Mitsui to buy $5.3 billion stake in Rio Tinto iron ore project

By Yuka Obayashi and Kaori Kaneko

TOKYO (Reuters) – Japanese trading house Mitsui & Co said on Wednesday it would acquire a 40% stake in the Rio Tinto-operated Rhodes Ridge iron ore project in Western Australia for $5.34 billion, to strengthen its long-term earnings base.

The deal, marking Mitsui’s largest investment ever is a result of long-term efforts to expand its production volume of iron ore, a key growth driver, CEO Kenichi Hori said.

Rhodes Ridge is one of the world’s largest undeveloped deposits of the key steelmaking ingredient, with 6.8 billion metric tons of mineral resources, Mitsui said.

“The project is in Western Australia, where we have been involved in mining development since the 1960s and have the most expertise,” Hori told a news conference. “It will further strengthen our business foundation.”

The deposit’s proximity to existing iron ore projects reduces capital costs and risk, he added.
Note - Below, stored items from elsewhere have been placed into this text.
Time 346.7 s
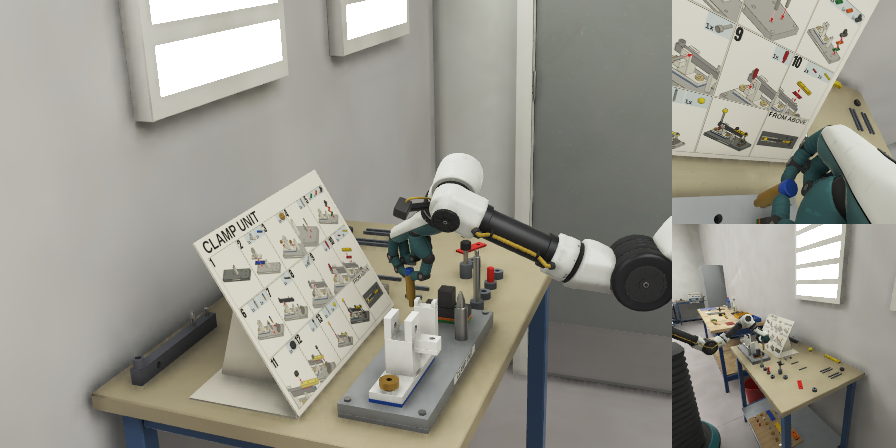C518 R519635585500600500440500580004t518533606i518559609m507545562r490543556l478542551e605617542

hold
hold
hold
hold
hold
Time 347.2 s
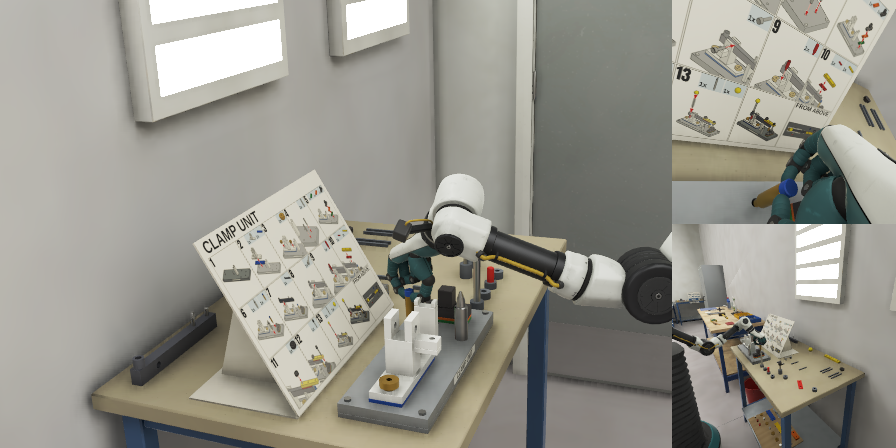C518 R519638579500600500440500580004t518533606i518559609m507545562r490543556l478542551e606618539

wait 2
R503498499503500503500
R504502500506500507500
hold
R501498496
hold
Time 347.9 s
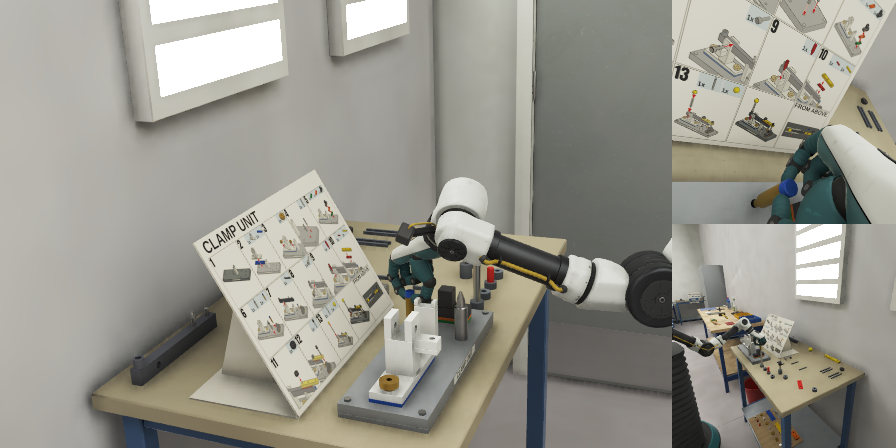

The Japanese company is buying out two separate stakes controlled by the family of late Australian magnate Michael Wright, whose father jointly discovered the region’s iron ore lode in the 1960s.

Mitsui, with a diverse portfolio spanning metal resources, energy, machinery, and food, expects production to start by 2030.

Its 40% stake in Rhodes Ridge is projected to yield 16 million tons of iron ore a year initially, rising to more than 40 million tons after further expansion, boosting operating cash flow by 100 billion yen ($659 million) and 250 billion, respectively.

In the financial year that ended in March 2024, Mitsui’s annual equity share of iron ore production was 61 million tons through investment in Vale and partnerships with Rio Tinto and BHP.

Mitsui expects to find cost savings by tapping existing infrastructure between Rhodes Ridge and Rio Tinto’s nearby Robe River project, in which it also has a stake.

Iron ore from Rhodes Ridge will be blended into ore sold by Rio Tinto and exported to Asian countries, including Japan.

Wright Prospecting’s former 50% interest in the Rhodes Ridge joint venture has been restructured and separated into two newly formed entities separately controlled by its shareholders, VOCG and AMB.

Mitsui will buy VOC Group’s entire 25% interest for $3.34 billion, including stamp duty, with the deal expected to close by the end of March 2026.

Mitsui also plans to buy a stake of 15% from AMB Holdings for $2 billion, including stamp duty.

After these transactions, Rio Tinto will hold 50% of the project, while Mitsui will own 40% and AMB 10%.

Global crude steel output is expected to grow as higher demand in India and Southeast Asia will offset an expected moderate decline in top producer China, while supply may fall short due to production decay at existing mines, Hori said.